The Gulf of Mexico Oil Spill. Ghada Al Maadeed 9D
Introduction The 2010 Gulf of Mexico oil spill has been described as the worst environmental disaster in US history. On the 20th April, the Deepwater Horizon rig blew up killing eleven workers. The subsequent oil spill affected hundreds of miles of Gulf coastline, causing serious economic damage to the region, both in terms of tourism and fishing. The oil spill flowed continuously for three months! It is till nowadays; the largest accidental marine oil spills in the history of the petroleum industry! Its impact still continues even after the well was capped. Its effect is still a problem till these days despite efforts to stem the leak and contain the oil on the surface, the slick has spread, threatening wildlife and closing down thousands of sq miles to fishing.
Problem The spill stemmed from a sea-floor oil gusher called The Deepwater Horizon that exploded in April 20, 2010 when methane gas from the well, under high pressure, shot all the way up and out of the drill column , expanded onto the platform, and then ignited and exploded. Efforts by multiple ships to stop the flames were unsuccessful. After burning for approximately 36 hours, the Deepwater Horizon sank on the morning of April 22, 2010.The oil flowed continuously for three months till July 15 when the leak got stopped by capping the gushing wellhead, after it had released about 4.9 million barrels crude oil before it was capped!
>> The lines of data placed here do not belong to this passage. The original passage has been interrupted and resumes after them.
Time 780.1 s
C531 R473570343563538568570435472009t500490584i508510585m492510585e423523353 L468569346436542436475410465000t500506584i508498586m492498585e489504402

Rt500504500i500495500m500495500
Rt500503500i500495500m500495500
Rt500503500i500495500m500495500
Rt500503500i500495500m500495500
Effects of the problem There are social, economic and environmental consequences of the Gulf of Mexico oil spill. It has a great impact on tourism, fisheries, wildlife and the health risks to those involved in the clean up operation. The disaster has caused massive environmental damage for hundreds of miles along the US coast. It caused massive damage to marine and wildlife habitats as well as to the Gulf's fishing and tourism industries. A huge area of the Gulf was closed to shrimping after tar balls were found in shrimpers' nets and fishing boats. Scientists have also reported immense underwater plumes of dissolved oil that were not visible at the surface, as well as an 80-square-mile "kill zone" surrounding the blown BP well where everything looked dead on the seafloor. Even the birds around there suffered. The oil penetrated into the structure of their bodies, reducing its insulating ability, thus making the birds more vulnerable to temperature fluctuations and much less buoyant in the water.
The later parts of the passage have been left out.